风湿热 心脏病 表位 医学 免疫学 分子模拟 发病机制 自身免疫 T细胞 抗体 抗原 免疫系统 病理
作者
Luiza Guilherme,Edécio Cunha‐Neto,Verônica Coelho,R Snitcowsky,Pablo Maria Alberto Pomerantzeff,Raimunda Violante Campos de Assis,F. Pedra,Franz‐Josef Neumann,Anna Carla Goldberg,Manuel Elkín Patarroyo,F Pileggi,Jorge Kalil
出处
期刊:Circulation [Lippincott Williams & Wilkins]

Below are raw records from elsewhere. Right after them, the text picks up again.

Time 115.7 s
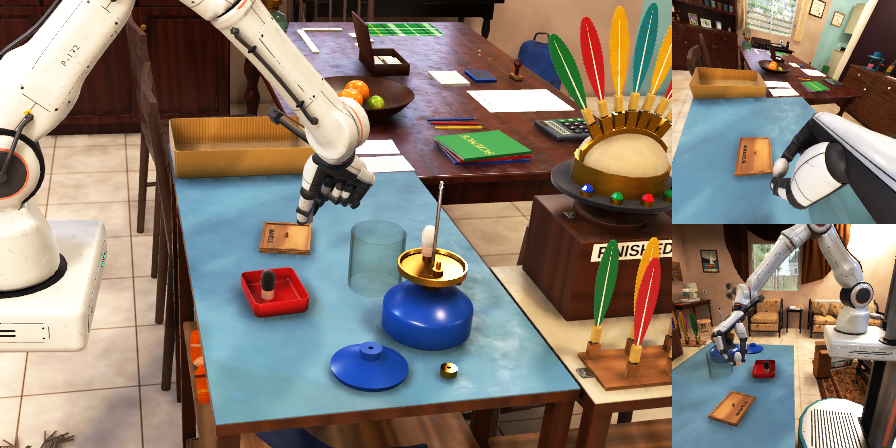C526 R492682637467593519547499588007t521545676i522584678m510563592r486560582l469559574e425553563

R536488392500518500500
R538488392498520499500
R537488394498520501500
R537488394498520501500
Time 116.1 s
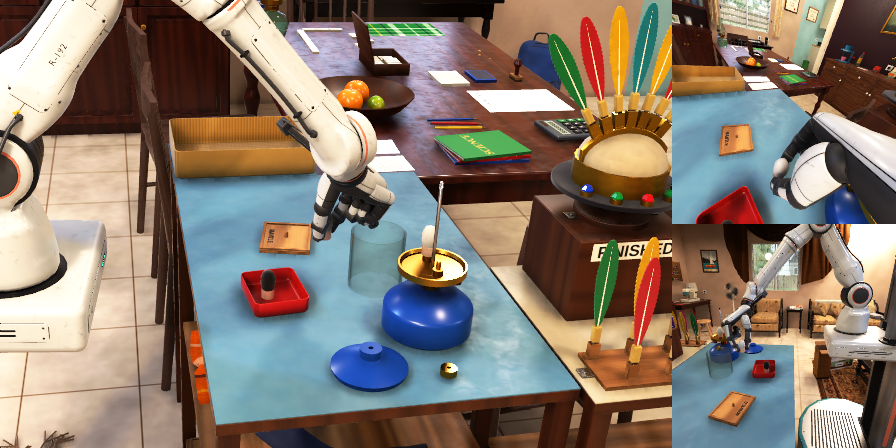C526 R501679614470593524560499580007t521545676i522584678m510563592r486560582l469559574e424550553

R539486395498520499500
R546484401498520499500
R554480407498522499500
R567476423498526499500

卷期号:92 (3): 415-420 被引量:205
标识
DOI:10.1161/01.cir.92.3.415
摘要

Background β-Hemolytic streptococcal infection in developing countries still causes thousands of cases of rheumatic heart disease, demanding surgical valve correction. Antigenic mimicry between self and streptococcal components has been proposed as the triggering factor leading to autoimmunity in individuals with genetic susceptibility. Although heart streptococcal–M protein cross-reactive antibodies have been demonstrated, heart tissue damage seems to be T lymphocyte–dependent. We studied the infiltrating T lymphocytes in rheumatic heart lesions with the aim of understanding the role of cellular immune response at the site of the lesions. Methods and Results We obtained 107 T-cell clones from surgical fragments of cardiac tissue from four rheumatic heart disease patients. We tested their capacity to recognize streptococcal M protein–derived synthetic peptides and heart proteins. We found eight infiltrating T-cell clones from all four patients that simultaneously recognize streptococcal M and heart proteins. Among the M-protein sequences tested, only synthetic peptides corresponding to regions 1 through 25, 81 through 103, and 163 through 177 were simultaneously recognized with heart protein fractions. Interestingly, regions 81 through 103 and 163 through 177 have been known to bear heart cross-reactive epitopes at the antibody level. Five of these clones are CD4 + , and one is CD8 + . Conclusions The presence of heart–M protein cross-reactive T-cell clones in rheumatic heart lesions suggests their direct involvement in the pathogenesis of this disease. The dissection of protective and pathogenic epitopes of streptococcal M protein is an important step in allowing the development of a safe anti-streptococcal synthetic vaccine.